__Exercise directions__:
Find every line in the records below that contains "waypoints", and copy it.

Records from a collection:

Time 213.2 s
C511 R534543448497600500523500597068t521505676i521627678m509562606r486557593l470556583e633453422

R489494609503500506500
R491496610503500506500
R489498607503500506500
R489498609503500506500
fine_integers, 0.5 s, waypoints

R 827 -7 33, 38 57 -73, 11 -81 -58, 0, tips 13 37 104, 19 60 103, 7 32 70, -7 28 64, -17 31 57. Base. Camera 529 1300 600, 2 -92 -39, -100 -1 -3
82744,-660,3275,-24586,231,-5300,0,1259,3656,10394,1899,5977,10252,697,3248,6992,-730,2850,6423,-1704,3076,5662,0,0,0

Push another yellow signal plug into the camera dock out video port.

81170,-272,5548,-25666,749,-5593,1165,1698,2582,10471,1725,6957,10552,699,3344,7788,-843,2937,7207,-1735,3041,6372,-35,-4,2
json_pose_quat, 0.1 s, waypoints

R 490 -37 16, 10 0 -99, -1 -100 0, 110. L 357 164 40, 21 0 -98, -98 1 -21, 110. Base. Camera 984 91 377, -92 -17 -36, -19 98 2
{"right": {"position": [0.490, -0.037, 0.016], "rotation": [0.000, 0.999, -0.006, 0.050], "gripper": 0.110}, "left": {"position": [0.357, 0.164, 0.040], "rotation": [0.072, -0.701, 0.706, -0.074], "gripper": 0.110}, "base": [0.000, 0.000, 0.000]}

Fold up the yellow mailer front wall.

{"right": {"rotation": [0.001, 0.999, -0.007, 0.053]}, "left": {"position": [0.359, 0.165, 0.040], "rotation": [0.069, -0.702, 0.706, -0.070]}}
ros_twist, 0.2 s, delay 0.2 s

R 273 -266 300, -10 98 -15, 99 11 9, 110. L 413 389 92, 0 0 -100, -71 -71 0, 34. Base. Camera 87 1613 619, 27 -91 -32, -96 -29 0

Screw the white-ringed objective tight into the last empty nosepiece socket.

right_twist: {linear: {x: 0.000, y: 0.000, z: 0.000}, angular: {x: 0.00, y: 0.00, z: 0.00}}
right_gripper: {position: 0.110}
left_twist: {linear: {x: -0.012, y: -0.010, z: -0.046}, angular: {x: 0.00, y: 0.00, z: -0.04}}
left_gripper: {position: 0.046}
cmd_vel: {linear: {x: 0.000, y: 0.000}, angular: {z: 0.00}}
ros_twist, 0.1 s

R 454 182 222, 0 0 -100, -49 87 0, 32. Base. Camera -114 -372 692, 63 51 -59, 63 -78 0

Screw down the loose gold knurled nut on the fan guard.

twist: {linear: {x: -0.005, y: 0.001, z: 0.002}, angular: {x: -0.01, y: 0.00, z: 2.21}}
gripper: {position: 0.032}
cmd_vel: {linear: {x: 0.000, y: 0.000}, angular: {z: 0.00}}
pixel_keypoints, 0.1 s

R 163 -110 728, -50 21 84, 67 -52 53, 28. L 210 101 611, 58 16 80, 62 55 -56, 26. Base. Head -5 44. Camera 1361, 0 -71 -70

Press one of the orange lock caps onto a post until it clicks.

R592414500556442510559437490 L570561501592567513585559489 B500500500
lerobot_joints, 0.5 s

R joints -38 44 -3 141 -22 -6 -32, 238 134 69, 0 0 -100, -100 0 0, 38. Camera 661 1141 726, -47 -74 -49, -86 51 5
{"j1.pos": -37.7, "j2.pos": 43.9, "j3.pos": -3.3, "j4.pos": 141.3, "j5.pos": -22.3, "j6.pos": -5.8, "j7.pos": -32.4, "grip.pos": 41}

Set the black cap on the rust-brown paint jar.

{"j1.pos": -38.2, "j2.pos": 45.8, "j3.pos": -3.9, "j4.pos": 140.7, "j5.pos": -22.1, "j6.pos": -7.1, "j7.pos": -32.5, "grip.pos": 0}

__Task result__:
fine_integers, 0.5 s, waypoints
json_pose_quat, 0.1 s, waypoints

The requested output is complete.